Conocemos a Diana a través de él, que es como no conocerla. Al igual que la cortina que se posa delante de la cámara, Mario tiene un velo que no lo deja acceder a Diana y por lo tanto nosotros tampoco podemos. Se construye un personaje llano y sin sentido. La película despierta un conflicto que luego ignora. ¿Por qué centrarse en la parálisis de Mario y no desarrollar la de Diana? La película no zafa de la tradición hegemónica, y mira a la mujer y al hombre desde este lugar: el hombre como el sujeto de acción, la mujer relacionada a lo irracional, la mujer contemplada (tanto por Mario como por los violadores), la mujer enigma.

Era el Cielo remata con el asesinato de uno de los violadores por parte de Mario, quien termina siendo el justiciero “anónimo” de su esposa y la deja a ella definitivamente exiliada en el terreno de la pasividad. Casi una reversión de la princesa en la torre y el héroe.
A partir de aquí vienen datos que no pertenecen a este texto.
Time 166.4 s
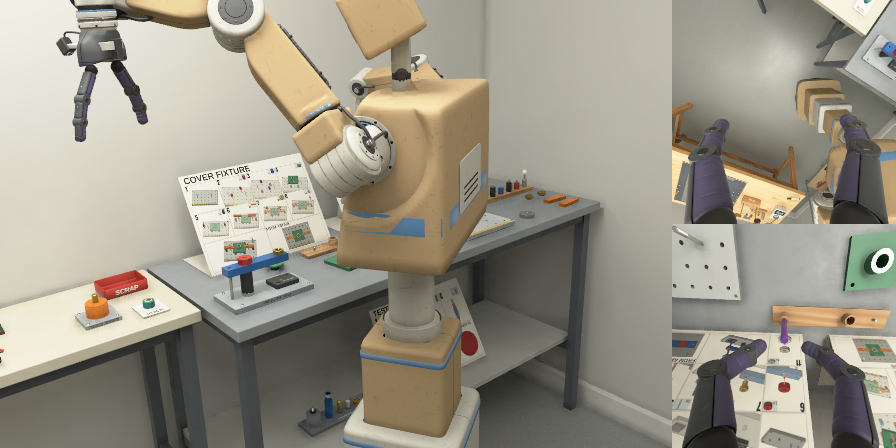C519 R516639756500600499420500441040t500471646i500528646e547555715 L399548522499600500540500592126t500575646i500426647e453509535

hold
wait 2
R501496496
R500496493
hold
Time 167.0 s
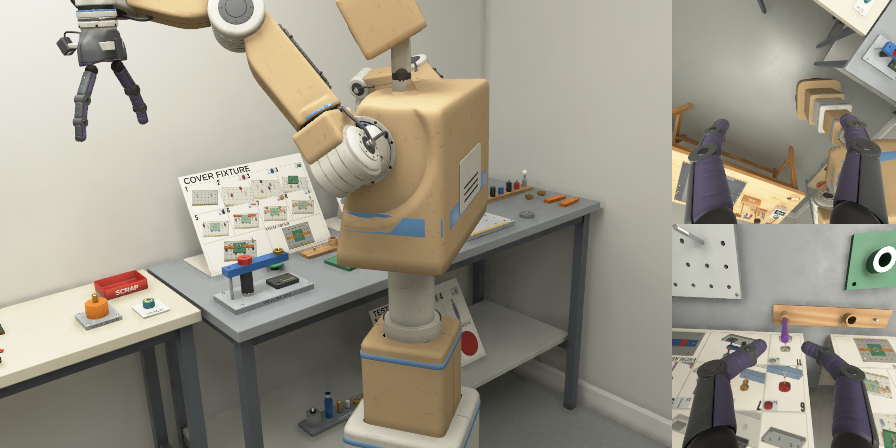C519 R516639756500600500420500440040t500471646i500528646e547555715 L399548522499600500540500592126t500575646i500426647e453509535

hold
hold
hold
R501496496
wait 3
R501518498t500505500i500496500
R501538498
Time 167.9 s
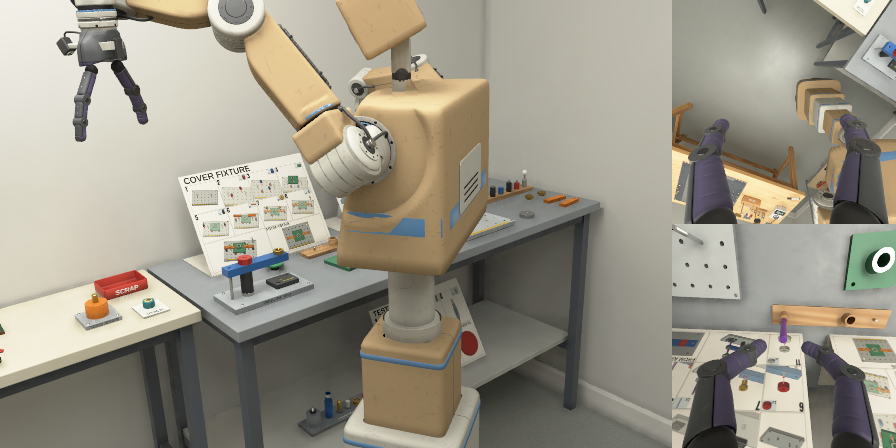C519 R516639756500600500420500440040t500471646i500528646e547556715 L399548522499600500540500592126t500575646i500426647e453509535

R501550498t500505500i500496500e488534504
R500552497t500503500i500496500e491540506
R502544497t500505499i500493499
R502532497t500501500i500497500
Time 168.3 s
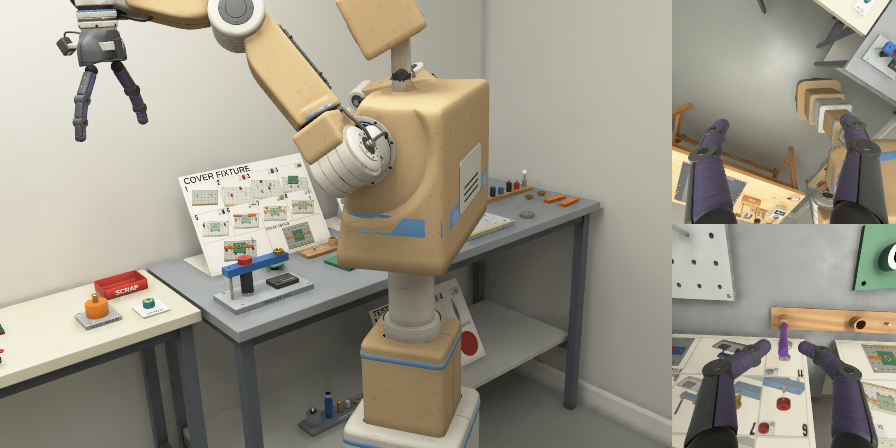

Una película que no se tomó el tiempo para ver la posible profundidad de sus personajes, y las implicancias que tiene hablar de la mujer y actuar por ella.


Título: Era el cielo (O silencio de ceu) / Año: 2016 / Duración: 102 min. / País: Uruguay, Brasil, Argentina / Director: Marco Dutra / Guion: Sergio Bizzio, Lucía Puenzo, Caetano Gotardo / Música: Guilherme y Gustavo Garbato / Fotografía: Pedro Luque / Elenco: Leonardo Sbaraglia, Carolina Dieckmann, Chino Darín, Álvaro Armand Ugón, Mirella Pascual.